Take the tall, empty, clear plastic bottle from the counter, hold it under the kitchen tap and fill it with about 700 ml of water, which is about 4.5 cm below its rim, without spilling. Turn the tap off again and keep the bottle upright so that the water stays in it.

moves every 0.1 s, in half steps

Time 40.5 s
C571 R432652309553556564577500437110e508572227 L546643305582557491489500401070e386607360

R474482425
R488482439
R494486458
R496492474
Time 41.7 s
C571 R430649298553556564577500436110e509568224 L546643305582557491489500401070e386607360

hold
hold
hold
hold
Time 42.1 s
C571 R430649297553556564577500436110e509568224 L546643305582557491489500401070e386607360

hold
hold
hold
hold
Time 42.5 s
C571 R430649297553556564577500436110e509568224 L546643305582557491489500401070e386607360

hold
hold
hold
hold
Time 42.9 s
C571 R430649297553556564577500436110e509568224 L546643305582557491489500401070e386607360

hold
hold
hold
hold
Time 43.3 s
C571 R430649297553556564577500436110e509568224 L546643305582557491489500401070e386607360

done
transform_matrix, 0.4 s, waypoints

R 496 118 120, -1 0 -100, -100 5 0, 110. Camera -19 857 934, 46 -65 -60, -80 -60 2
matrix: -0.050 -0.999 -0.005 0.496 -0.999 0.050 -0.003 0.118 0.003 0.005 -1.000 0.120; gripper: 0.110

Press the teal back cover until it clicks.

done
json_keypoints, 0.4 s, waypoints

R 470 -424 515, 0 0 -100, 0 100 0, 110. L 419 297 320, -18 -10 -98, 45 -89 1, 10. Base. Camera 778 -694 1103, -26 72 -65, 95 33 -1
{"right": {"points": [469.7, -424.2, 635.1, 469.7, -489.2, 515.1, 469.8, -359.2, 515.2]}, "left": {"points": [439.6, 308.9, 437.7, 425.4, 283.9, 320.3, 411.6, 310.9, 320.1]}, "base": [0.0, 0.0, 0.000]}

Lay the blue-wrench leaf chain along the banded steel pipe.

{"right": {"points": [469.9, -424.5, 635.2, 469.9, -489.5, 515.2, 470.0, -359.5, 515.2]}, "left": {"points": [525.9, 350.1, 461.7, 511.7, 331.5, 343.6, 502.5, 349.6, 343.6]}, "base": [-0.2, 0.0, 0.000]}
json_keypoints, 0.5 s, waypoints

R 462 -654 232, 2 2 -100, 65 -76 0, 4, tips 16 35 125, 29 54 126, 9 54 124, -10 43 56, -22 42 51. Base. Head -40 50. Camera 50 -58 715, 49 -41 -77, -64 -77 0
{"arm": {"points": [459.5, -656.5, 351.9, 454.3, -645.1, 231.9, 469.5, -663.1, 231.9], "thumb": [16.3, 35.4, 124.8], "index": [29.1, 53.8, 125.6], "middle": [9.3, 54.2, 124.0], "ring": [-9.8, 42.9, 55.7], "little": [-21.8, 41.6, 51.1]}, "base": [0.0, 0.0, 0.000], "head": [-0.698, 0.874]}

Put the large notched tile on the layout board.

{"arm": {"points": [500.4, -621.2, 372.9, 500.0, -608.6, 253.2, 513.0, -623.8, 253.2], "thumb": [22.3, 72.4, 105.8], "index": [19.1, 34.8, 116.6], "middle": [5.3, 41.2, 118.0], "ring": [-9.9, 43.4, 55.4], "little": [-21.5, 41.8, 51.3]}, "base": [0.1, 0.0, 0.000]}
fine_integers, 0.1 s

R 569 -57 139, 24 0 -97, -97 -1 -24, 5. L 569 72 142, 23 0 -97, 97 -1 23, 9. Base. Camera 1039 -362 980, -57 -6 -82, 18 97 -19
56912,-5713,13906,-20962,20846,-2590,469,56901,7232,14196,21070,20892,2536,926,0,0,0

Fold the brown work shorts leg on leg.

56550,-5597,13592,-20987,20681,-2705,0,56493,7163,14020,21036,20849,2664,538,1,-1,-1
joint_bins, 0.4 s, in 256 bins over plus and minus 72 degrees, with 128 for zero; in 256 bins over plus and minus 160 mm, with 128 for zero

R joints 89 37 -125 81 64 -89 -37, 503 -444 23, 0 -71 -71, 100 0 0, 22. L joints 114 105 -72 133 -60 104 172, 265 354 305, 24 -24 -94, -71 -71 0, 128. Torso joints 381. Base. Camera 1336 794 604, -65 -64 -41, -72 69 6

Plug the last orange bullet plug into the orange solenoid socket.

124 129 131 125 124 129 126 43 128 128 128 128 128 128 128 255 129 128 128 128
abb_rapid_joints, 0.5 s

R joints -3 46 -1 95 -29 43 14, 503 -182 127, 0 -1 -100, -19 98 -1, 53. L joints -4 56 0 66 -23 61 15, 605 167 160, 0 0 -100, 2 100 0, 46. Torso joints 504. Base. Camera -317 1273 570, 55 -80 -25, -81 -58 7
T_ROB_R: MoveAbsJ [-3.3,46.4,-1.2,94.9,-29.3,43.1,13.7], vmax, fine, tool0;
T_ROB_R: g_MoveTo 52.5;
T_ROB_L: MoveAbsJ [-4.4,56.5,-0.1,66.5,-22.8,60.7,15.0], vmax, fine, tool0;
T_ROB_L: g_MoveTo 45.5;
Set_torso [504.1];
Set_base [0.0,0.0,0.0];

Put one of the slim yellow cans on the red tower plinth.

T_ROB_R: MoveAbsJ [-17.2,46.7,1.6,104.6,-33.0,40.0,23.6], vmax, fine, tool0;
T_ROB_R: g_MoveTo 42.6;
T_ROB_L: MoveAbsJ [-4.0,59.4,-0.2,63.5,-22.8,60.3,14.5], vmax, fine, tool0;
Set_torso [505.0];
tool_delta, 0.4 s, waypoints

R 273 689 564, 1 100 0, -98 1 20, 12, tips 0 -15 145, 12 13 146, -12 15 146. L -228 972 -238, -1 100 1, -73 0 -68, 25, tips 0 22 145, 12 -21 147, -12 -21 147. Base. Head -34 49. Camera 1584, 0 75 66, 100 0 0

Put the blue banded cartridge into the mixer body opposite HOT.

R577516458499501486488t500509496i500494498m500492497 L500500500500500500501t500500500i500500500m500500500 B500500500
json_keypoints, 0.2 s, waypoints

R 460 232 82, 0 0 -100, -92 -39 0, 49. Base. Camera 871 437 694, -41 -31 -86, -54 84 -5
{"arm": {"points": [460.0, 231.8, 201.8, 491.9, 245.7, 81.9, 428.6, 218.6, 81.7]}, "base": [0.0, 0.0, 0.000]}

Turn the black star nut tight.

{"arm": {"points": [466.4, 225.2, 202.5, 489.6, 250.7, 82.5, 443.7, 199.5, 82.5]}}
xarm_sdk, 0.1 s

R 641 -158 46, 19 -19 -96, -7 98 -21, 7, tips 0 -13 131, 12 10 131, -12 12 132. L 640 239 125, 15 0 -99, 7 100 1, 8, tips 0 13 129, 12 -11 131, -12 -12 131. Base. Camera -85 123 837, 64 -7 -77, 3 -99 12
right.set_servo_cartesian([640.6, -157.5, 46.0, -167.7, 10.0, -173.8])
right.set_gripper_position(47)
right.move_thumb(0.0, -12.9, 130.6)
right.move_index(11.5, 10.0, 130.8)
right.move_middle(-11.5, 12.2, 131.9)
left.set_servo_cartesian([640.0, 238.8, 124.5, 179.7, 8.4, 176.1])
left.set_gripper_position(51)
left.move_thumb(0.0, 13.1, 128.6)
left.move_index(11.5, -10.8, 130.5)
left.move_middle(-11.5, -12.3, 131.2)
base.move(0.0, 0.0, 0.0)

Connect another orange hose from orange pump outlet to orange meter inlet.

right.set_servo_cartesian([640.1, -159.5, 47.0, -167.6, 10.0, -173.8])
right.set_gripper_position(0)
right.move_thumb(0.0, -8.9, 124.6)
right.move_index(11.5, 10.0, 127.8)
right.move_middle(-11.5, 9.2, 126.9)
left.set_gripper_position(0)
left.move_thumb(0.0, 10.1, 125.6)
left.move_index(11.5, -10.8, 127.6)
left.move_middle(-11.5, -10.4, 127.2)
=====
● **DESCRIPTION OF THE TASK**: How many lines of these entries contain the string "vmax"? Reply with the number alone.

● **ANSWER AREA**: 4